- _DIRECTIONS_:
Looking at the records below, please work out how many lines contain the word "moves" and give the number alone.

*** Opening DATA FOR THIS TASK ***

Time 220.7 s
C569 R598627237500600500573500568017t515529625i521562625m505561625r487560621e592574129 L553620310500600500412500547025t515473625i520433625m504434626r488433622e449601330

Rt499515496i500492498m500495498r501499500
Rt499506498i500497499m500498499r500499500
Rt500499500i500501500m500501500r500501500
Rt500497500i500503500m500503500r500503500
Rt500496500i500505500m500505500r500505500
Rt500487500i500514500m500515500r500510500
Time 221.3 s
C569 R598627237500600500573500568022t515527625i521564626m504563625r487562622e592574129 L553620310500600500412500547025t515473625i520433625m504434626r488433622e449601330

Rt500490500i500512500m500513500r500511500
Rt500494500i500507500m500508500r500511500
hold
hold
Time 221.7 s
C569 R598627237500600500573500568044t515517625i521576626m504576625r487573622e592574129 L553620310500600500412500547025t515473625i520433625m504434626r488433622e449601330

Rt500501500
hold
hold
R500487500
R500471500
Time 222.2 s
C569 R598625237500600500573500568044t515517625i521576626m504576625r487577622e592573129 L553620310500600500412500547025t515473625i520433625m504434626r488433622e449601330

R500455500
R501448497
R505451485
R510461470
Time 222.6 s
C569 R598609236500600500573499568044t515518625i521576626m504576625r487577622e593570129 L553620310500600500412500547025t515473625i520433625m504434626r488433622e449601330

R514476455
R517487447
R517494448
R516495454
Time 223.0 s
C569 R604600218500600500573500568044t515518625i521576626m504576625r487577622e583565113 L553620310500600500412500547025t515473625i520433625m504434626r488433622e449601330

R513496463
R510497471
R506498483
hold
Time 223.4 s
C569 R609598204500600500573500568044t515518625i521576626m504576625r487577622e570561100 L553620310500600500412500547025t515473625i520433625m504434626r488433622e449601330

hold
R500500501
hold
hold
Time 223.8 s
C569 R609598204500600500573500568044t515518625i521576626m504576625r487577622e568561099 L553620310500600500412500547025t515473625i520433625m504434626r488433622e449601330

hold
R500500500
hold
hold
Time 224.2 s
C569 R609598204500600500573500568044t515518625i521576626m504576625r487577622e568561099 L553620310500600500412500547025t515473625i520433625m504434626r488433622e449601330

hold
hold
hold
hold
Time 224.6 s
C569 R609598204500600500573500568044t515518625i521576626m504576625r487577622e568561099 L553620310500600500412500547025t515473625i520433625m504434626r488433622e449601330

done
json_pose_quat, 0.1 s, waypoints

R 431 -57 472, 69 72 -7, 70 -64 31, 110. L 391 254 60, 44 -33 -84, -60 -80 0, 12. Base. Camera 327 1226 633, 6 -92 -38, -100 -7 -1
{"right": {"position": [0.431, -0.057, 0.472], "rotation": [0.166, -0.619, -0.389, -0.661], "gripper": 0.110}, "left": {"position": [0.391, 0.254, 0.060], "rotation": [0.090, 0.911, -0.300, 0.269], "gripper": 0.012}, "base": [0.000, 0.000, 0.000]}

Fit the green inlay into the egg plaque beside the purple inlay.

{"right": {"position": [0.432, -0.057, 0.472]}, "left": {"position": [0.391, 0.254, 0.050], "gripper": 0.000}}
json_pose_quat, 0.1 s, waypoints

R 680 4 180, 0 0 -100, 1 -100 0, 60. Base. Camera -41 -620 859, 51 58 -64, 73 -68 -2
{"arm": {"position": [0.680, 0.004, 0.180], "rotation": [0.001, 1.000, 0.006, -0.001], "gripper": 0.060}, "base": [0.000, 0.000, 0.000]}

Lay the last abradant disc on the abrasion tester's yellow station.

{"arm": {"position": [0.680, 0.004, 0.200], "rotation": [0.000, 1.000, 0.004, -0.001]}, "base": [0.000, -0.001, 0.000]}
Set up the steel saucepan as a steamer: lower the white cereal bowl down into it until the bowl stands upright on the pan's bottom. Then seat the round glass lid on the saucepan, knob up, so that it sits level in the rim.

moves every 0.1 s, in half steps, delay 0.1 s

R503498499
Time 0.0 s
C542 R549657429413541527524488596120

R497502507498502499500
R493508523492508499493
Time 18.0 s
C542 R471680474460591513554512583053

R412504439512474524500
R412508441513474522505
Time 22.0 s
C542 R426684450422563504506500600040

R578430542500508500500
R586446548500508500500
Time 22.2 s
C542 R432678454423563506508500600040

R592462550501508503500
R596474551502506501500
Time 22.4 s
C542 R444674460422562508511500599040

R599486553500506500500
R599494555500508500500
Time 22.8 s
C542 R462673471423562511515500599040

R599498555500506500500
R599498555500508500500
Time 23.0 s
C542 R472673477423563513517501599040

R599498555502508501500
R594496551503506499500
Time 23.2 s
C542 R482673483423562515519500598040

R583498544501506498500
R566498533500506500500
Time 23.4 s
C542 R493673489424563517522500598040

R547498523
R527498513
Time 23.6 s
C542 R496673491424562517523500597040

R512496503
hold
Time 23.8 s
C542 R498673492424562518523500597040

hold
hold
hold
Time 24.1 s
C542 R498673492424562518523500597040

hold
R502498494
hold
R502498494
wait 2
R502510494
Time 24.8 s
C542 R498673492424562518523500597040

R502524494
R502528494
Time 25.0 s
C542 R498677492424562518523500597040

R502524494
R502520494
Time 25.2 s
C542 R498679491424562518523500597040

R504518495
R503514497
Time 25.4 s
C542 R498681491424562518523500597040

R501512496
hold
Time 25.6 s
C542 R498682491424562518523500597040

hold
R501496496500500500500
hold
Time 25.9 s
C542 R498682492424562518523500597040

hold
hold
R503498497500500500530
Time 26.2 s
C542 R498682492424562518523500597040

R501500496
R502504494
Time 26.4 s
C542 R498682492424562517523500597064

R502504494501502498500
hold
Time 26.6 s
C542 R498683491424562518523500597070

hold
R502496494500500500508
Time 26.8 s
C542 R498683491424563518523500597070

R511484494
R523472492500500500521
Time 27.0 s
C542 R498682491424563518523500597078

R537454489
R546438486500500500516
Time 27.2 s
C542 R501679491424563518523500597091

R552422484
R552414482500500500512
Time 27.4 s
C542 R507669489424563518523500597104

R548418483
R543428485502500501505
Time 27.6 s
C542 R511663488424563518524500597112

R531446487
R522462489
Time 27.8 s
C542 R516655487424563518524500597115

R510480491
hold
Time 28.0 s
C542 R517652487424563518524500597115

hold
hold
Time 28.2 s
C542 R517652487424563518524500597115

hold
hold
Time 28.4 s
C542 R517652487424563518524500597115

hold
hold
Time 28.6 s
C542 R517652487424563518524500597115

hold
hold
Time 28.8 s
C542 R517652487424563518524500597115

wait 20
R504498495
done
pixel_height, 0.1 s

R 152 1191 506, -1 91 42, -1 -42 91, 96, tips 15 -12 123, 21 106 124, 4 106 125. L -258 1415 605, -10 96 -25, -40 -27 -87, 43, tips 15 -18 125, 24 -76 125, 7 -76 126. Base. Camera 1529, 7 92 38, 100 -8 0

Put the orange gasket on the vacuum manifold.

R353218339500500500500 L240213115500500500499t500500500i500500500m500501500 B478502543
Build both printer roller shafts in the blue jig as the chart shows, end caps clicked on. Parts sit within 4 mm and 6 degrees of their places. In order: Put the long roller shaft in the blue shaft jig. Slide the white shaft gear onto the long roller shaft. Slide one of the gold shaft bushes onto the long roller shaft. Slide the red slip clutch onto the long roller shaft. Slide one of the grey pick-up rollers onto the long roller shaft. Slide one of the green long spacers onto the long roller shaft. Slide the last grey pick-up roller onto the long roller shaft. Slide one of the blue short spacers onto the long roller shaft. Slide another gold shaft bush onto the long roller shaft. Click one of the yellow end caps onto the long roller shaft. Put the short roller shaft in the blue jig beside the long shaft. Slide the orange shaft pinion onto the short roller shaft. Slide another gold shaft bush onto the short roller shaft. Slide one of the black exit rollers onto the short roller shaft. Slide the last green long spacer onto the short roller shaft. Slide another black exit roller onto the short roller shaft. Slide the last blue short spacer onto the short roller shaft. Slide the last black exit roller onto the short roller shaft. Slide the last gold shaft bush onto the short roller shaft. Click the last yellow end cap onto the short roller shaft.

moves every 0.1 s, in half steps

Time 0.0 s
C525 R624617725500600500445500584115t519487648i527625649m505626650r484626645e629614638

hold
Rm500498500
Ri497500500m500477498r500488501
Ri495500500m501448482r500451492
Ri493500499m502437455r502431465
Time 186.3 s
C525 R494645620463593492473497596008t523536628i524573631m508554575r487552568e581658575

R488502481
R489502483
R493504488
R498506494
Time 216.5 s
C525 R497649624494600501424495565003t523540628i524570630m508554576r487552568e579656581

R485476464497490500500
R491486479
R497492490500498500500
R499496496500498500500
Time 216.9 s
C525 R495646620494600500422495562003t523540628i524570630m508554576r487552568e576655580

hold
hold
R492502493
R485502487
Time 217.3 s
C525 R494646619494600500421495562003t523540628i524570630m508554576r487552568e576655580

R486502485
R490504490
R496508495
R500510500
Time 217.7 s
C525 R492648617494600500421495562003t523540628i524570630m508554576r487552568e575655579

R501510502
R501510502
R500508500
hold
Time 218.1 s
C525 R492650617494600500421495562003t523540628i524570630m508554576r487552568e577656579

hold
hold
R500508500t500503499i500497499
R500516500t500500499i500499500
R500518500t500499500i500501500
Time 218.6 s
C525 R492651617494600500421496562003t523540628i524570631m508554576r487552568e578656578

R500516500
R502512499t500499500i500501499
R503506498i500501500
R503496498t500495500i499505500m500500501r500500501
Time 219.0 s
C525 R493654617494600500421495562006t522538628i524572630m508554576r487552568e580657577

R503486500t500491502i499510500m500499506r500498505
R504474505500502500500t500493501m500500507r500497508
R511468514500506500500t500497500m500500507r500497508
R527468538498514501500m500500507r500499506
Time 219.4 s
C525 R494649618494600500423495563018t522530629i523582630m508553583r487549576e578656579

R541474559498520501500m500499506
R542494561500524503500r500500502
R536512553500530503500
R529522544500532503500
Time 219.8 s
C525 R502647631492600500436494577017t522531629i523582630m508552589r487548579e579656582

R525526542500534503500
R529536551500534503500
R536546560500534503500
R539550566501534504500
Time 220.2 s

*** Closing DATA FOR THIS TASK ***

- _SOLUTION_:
2